One of our Yellow Door clients, and arguably Cape Town’s most popular fish retailer and wholesaler, Cape Fish, adjusted to meet these rapidly changing needs by ramping up their already strict personal hygiene, cleaning and sanitation guidelines, sanitising their key pads after every purchase and encouraging their customers to pay via Snapscan. They also added a home delivery service to their offering to meet consumers lockdown needs, additionally teaming up with Poké Co to deliver DIY poké bowl kits to customers’ doors.

Regular retail will not vaporise in South Africa, but it will evolve, as 22% of South Africans are already shopping online more often, and 42% of under-35-year-olds are shopping less in physical outlets. So many businesses and retail distributors will need to switch to delivery and/ or remote-first options. Looking further into the future, according to Kantar’s research, we can expect more specialised delivery solutions (for example, drop off points for frozen or cooled food), and more advanced supply chain optimisations (for example, multiple shops bundling deliveries to the same household or street).

A brilliant example of a South African brand that has turned their business upside down to meet changing consumer needs is Granadilla Swim, who completely transformed their business direction when the pandemic threatened to close their business and make their staff redundant.

They pooled their assets together and to help other small businesses, adjusting their online store to deliver essentials to help customers stay home, stay healthy, and help flatten the curve.
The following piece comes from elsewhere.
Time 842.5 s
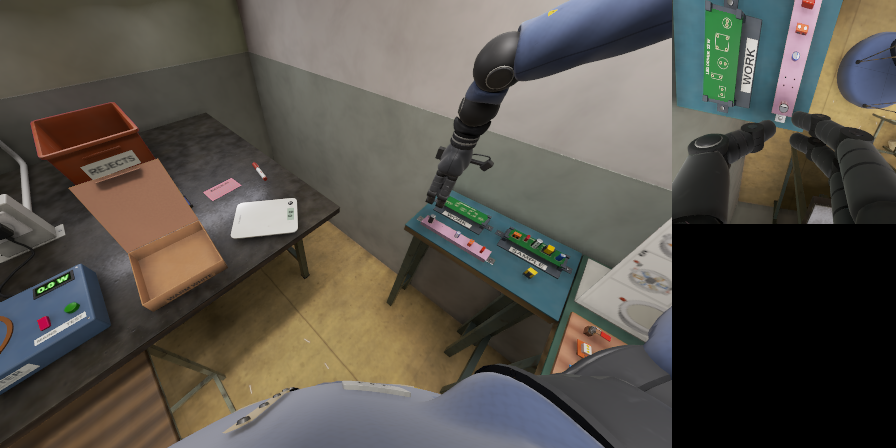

They’ve launched Granadilla Eats using the Granadilla brand and team, and have partnered with local farmers and popular small businesses, delving into the South African new online delivery service world rapidly and successfully.

Lastly, local consumers are realising that local really is lekker, with 63% of local consumers remaining loyal to the trusted brands they know and love, and consumers showing a greater degree of support for local brands. According to Kantar’s research, local tourism will flourish in the future, as traveling abroad may only be worth it for extensive holidays, taking a period of quarantine into account. The perception of local rural and remote spots, as opposed to exotic international locations, will become luxury escapes.

A great example of a local brand that has evolved to meet changing consumer behaviours at lightning speed is UCOOK. Not only have they initiated a more eco-friendly system by changing their previously printed recipes to digital paper-less recipes, but they have also sensitively focused their social media content on immune-boosting tips from their in-house nutritionist as well as including probiotics or sweets treats in delivery boxes. Finally, they have transitioned to a new socially-focused business direction by launching the UCOOK Food Fund in partnership with FoodForward SA, Ladles of Love and PEDI. Through this fund, they are hoping to raise enough money to ensure that more people don’t go hungry every week.

As humans (and marketers), many of us will be fearful of change, especially when it’s accelerated by something as alarming as a global pandemic. But we know that this virus, too, shall pass. At some point in the future, we will return to our beautiful local streets, coffee shops, and the many other activities that we have been denied during these darker days. However, we urge you to keep your brand’s light burning. This is because while lockdown will eventually come to an end, the changes in our habits are here to stay and by adjusting wisely, we can create a future that is perhaps better than our past.